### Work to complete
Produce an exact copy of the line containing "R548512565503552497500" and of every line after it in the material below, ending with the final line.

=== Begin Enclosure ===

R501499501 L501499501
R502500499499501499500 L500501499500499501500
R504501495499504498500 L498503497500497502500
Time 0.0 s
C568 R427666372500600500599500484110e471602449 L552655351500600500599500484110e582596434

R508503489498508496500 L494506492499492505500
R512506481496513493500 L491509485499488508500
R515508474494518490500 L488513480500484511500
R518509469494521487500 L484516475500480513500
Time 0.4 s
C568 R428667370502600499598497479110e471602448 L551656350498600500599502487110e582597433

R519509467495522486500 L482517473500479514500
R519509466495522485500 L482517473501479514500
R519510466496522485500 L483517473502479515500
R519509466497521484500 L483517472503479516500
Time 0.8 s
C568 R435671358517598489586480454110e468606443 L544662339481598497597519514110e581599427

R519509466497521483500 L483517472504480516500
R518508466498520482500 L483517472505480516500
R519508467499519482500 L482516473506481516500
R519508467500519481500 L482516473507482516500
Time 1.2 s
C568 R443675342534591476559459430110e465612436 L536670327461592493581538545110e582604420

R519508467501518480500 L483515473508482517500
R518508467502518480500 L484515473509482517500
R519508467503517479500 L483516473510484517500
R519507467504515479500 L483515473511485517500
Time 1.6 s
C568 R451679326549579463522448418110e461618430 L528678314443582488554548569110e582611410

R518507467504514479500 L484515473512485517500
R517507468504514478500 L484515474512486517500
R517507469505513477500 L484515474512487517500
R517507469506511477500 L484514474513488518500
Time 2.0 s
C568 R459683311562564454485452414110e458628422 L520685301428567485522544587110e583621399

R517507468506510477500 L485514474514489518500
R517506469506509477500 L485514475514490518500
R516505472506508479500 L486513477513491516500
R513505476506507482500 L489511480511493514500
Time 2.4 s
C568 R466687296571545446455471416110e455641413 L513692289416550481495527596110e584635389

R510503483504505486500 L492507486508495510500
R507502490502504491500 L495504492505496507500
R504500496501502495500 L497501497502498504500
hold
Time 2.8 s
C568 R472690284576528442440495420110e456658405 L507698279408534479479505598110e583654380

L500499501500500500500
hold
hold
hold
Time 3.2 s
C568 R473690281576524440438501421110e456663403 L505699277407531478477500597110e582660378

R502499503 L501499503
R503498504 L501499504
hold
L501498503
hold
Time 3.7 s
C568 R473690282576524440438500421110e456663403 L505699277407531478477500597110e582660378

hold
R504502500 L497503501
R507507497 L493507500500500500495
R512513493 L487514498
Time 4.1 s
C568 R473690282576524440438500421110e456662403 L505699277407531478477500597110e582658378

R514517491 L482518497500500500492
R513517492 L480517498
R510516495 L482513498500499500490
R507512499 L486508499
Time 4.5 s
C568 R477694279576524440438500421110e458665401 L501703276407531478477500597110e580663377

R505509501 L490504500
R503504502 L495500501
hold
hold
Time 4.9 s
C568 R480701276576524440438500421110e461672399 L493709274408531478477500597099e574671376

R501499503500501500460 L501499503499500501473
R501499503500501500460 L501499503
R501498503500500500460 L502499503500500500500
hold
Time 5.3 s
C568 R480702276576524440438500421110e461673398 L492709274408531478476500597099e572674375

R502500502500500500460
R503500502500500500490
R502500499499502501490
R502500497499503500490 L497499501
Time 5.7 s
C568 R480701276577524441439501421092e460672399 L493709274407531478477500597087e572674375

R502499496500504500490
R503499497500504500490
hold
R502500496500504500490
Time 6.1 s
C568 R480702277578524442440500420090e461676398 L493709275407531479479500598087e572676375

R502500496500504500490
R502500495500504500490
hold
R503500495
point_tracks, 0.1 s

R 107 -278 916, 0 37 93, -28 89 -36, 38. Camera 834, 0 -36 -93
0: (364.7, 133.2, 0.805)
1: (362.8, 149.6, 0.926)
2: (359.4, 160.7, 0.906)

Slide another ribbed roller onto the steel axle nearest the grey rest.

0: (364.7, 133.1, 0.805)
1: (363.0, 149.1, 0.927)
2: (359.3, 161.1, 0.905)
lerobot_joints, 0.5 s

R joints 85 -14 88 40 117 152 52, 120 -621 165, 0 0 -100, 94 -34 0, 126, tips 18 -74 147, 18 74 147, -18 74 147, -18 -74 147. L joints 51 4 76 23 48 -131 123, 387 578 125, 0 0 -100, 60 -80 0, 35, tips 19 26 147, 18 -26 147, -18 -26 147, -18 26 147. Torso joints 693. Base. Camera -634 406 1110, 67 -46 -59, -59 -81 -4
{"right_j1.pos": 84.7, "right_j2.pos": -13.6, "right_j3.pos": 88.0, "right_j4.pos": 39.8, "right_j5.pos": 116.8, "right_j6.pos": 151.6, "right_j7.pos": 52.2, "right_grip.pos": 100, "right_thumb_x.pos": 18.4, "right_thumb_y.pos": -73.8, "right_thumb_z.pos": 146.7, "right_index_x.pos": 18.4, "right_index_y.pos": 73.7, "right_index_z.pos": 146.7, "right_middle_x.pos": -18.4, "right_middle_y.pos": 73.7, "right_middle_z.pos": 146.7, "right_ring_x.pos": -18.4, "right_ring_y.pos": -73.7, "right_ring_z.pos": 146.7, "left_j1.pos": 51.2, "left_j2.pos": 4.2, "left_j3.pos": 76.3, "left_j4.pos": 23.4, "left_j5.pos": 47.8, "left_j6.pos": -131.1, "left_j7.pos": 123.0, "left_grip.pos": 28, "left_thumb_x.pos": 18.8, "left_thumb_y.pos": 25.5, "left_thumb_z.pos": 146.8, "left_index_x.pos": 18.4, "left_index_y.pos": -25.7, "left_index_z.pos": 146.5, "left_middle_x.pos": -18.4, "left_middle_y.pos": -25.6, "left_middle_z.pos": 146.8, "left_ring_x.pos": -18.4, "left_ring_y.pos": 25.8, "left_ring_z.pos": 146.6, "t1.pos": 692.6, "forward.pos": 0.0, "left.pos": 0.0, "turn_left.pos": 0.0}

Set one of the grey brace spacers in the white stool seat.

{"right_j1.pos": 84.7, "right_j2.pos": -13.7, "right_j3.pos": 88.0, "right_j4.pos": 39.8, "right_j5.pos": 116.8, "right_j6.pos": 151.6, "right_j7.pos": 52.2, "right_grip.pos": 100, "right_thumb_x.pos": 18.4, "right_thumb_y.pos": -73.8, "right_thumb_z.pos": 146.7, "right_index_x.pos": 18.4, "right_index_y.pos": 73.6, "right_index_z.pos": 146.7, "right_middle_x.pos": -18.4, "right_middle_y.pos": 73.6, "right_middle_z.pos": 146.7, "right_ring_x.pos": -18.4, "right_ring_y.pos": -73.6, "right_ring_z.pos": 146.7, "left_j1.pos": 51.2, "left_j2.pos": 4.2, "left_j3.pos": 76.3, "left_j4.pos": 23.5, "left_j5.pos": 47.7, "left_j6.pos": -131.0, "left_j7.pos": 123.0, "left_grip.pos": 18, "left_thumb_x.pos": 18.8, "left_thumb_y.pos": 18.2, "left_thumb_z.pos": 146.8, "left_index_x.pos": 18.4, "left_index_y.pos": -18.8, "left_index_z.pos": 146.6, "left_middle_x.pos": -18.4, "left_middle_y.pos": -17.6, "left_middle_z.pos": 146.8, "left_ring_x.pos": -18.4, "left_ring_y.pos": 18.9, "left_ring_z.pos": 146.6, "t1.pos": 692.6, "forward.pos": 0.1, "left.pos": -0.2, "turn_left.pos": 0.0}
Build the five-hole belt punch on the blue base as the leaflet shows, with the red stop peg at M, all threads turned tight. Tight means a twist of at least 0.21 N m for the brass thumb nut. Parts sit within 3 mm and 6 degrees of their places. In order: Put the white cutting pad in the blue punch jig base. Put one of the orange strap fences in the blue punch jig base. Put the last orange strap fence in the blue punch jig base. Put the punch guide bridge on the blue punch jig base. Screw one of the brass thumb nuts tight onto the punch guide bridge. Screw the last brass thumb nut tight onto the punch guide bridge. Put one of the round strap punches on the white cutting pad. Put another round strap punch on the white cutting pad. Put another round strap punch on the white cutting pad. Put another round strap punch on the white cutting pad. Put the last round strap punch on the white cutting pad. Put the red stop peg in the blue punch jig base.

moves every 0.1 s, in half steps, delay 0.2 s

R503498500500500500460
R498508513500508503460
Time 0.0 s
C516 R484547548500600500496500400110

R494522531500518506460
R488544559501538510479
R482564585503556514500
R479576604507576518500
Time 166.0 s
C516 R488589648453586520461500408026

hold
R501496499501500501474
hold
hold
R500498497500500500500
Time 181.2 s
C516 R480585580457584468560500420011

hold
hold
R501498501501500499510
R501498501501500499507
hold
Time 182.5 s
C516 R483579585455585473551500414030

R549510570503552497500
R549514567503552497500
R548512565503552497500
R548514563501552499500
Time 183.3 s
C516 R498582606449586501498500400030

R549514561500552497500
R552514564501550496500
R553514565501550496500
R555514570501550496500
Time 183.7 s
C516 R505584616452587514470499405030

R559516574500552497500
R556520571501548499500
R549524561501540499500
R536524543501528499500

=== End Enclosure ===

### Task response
R548512565503552497500
R548514563501552499500
Time 183.3 s
C516 R498582606449586501498500400030

R549514561500552497500
R552514564501550496500
R553514565501550496500
R555514570501550496500
Time 183.7 s
C516 R505584616452587514470499405030

R559516574500552497500
R556520571501548499500
R549524561501540499500
R536524543501528499500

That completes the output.